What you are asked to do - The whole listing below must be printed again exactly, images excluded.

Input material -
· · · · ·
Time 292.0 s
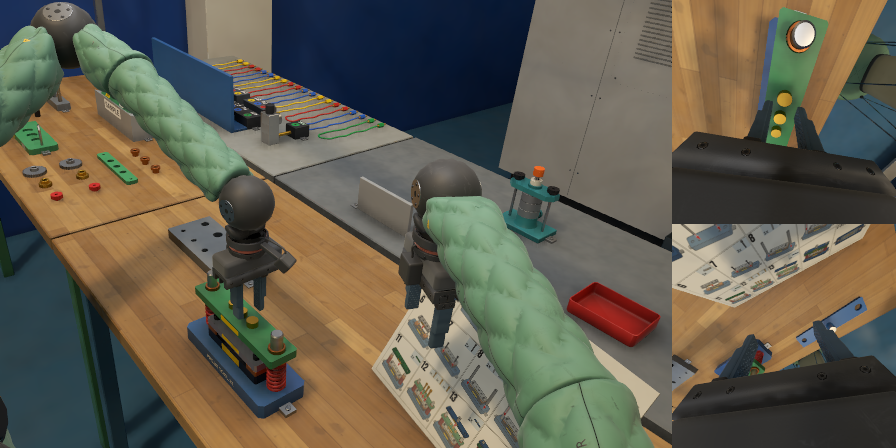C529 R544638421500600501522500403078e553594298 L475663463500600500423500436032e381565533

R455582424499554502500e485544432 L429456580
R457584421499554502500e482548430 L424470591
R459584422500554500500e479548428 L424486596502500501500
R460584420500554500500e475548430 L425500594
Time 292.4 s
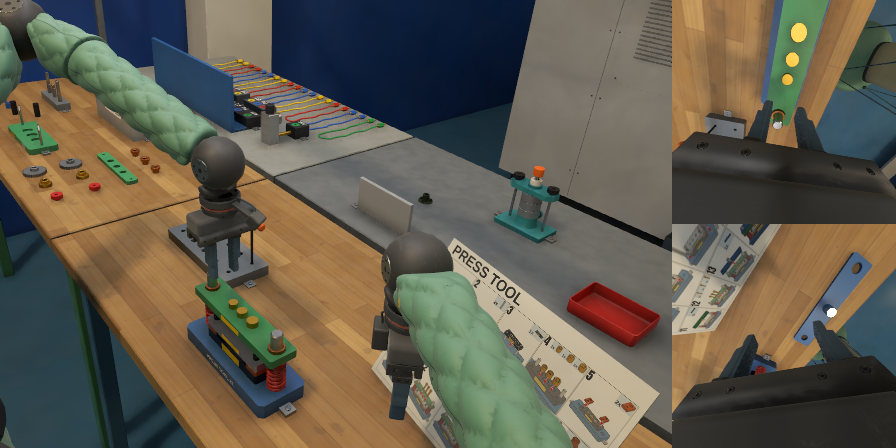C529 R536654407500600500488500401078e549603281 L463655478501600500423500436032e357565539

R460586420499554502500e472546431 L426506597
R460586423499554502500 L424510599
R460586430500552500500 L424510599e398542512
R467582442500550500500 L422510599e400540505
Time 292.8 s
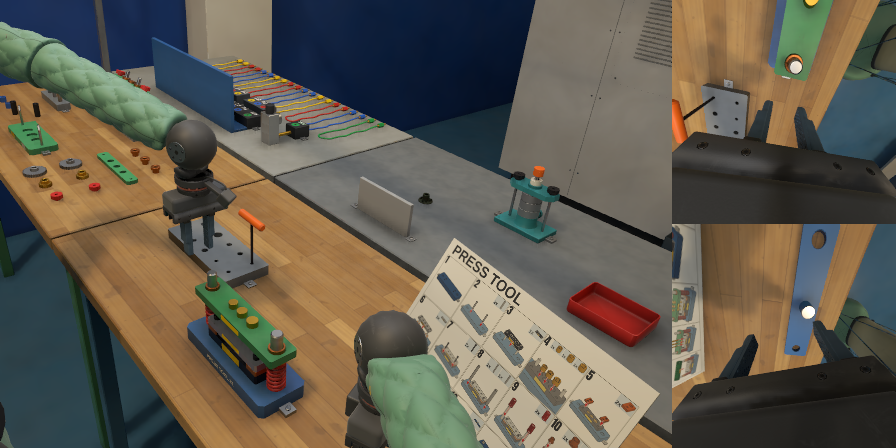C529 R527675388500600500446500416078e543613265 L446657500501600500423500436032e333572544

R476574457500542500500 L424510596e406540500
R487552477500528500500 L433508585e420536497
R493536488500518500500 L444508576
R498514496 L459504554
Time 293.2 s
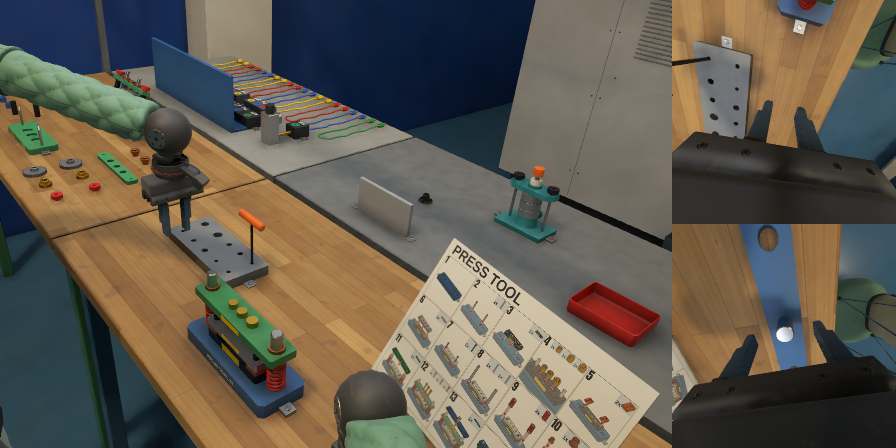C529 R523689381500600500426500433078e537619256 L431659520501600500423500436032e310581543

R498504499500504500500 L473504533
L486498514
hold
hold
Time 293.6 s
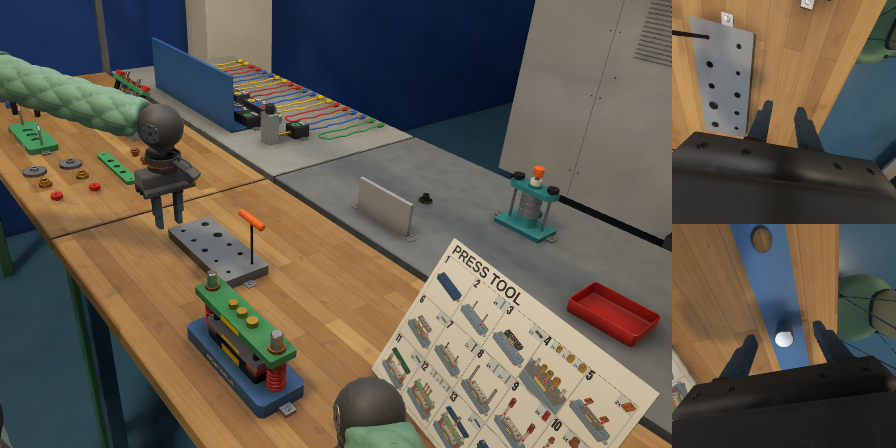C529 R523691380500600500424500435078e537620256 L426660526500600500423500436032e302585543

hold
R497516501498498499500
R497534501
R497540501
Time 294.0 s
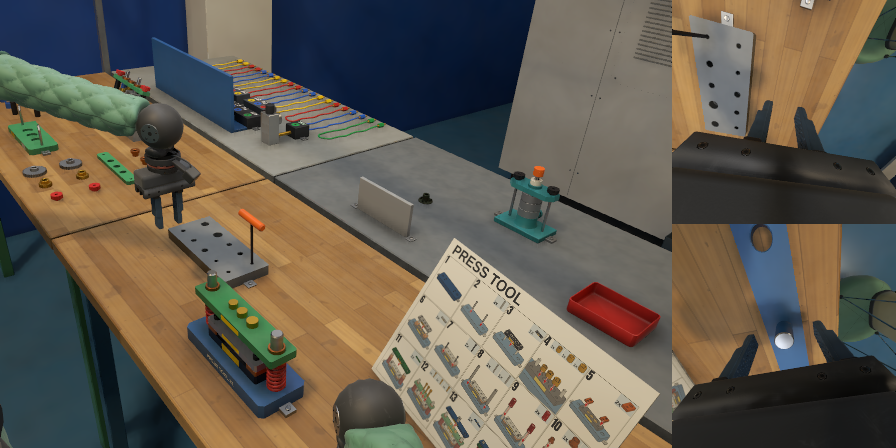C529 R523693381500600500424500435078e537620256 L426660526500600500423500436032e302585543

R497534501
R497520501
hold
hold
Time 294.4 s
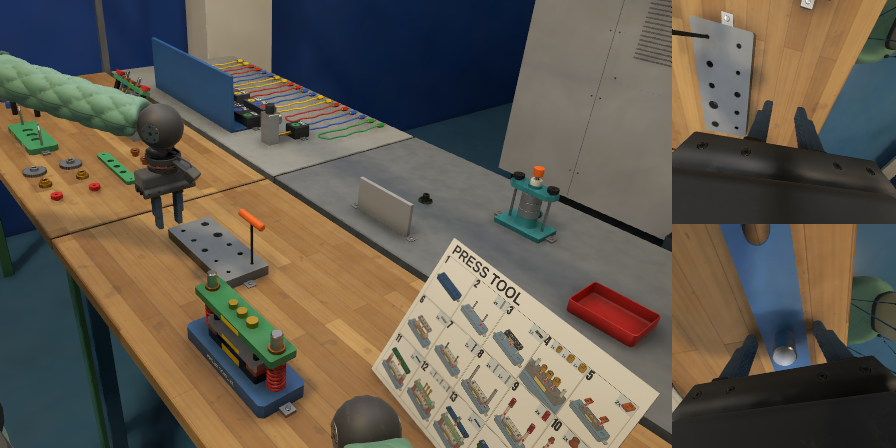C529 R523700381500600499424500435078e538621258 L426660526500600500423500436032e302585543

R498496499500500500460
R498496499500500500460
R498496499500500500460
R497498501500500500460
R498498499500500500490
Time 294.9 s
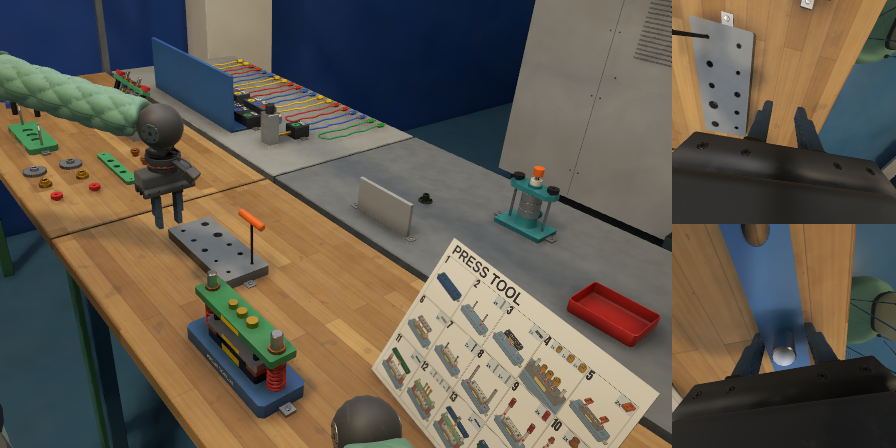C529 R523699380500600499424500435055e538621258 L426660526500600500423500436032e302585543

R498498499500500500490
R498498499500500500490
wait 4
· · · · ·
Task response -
Time 292.0 s
C529 R544638421500600501522500403078e553594298 L475663463500600500423500436032e381565533

R455582424499554502500e485544432 L429456580
R457584421499554502500e482548430 L424470591
R459584422500554500500e479548428 L424486596502500501500
R460584420500554500500e475548430 L425500594
Time 292.4 s
C529 R536654407500600500488500401078e549603281 L463655478501600500423500436032e357565539

R460586420499554502500e472546431 L426506597
R460586423499554502500 L424510599
R460586430500552500500 L424510599e398542512
R467582442500550500500 L422510599e400540505
Time 292.8 s
C529 R527675388500600500446500416078e543613265 L446657500501600500423500436032e333572544

R476574457500542500500 L424510596e406540500
R487552477500528500500 L433508585e420536497
R493536488500518500500 L444508576
R498514496 L459504554
Time 293.2 s
C529 R523689381500600500426500433078e537619256 L431659520501600500423500436032e310581543

R498504499500504500500 L473504533
L486498514
hold
hold
Time 293.6 s
C529 R523691380500600500424500435078e537620256 L426660526500600500423500436032e302585543

hold
R497516501498498499500
R497534501
R497540501
Time 294.0 s
C529 R523693381500600500424500435078e537620256 L426660526500600500423500436032e302585543

R497534501
R497520501
hold
hold
Time 294.4 s
C529 R523700381500600499424500435078e538621258 L426660526500600500423500436032e302585543

R498496499500500500460
R498496499500500500460
R498496499500500500460
R497498501500500500460
R498498499500500500490
Time 294.9 s
C529 R523699380500600499424500435055e538621258 L426660526500600500423500436032e302585543

R498498499500500500490
R498498499500500500490
wait 4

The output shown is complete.